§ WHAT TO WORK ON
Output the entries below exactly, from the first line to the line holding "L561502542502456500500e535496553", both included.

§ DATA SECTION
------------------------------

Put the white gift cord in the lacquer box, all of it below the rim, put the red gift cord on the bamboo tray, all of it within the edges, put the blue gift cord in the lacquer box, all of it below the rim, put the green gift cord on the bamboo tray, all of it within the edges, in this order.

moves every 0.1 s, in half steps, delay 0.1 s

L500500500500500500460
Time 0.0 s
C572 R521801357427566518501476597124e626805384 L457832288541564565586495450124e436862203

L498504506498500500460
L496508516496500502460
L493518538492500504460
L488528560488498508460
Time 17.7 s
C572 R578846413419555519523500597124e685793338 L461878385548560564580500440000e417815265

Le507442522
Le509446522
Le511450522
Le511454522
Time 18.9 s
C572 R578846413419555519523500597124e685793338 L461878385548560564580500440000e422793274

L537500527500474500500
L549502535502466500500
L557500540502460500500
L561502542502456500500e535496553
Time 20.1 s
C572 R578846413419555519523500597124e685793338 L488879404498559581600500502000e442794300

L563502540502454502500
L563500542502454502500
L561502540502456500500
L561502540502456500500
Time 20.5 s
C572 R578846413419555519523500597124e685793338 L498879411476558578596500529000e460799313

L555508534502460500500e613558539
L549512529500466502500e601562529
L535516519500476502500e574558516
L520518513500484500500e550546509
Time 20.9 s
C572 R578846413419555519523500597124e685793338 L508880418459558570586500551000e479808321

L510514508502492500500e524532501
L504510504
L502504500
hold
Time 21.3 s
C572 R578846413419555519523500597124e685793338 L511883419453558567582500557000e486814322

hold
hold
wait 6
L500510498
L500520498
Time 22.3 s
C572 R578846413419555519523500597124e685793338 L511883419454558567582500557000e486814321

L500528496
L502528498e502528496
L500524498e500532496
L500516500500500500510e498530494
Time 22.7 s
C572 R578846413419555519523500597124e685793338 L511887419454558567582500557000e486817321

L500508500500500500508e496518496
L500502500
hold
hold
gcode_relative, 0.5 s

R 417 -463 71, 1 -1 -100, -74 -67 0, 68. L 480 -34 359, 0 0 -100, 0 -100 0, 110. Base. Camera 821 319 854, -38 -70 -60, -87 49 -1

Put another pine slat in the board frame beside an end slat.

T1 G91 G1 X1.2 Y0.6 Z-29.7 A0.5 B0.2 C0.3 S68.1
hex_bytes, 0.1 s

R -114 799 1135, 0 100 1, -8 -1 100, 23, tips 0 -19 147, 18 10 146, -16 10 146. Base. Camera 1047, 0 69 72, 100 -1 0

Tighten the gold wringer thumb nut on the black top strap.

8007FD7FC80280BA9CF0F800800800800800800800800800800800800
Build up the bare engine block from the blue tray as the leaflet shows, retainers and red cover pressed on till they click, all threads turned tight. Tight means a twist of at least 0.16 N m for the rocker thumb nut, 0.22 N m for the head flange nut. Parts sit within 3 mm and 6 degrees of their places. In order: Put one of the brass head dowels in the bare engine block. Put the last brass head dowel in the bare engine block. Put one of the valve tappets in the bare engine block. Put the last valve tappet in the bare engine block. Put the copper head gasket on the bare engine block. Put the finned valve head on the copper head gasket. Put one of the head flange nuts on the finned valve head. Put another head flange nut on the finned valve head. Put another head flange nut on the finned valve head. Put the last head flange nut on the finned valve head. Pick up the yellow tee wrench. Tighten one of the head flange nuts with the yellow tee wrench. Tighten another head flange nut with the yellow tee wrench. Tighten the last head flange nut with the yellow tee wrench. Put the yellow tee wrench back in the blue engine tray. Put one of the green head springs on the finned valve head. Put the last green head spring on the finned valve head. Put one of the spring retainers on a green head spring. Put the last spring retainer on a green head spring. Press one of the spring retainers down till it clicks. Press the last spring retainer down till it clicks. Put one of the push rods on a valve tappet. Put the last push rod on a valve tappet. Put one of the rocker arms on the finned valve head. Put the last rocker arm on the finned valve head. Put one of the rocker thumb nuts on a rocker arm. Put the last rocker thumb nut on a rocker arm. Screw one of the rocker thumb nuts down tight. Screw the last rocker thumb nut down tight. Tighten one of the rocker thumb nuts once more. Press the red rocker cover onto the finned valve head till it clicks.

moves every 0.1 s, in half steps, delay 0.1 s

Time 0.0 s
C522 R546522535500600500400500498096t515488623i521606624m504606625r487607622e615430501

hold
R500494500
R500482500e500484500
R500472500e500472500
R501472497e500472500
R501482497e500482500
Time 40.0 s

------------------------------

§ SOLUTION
Put the white gift cord in the lacquer box, all of it below the rim, put the red gift cord on the bamboo tray, all of it within the edges, put the blue gift cord in the lacquer box, all of it below the rim, put the green gift cord on the bamboo tray, all of it within the edges, in this order.

moves every 0.1 s, in half steps, delay 0.1 s

L500500500500500500460
Time 0.0 s
C572 R521801357427566518501476597124e626805384 L457832288541564565586495450124e436862203

L498504506498500500460
L496508516496500502460
L493518538492500504460
L488528560488498508460
Time 17.7 s
C572 R578846413419555519523500597124e685793338 L461878385548560564580500440000e417815265

Le507442522
Le509446522
Le511450522
Le511454522
Time 18.9 s
C572 R578846413419555519523500597124e685793338 L461878385548560564580500440000e422793274

L537500527500474500500
L549502535502466500500
L557500540502460500500
L561502542502456500500e535496553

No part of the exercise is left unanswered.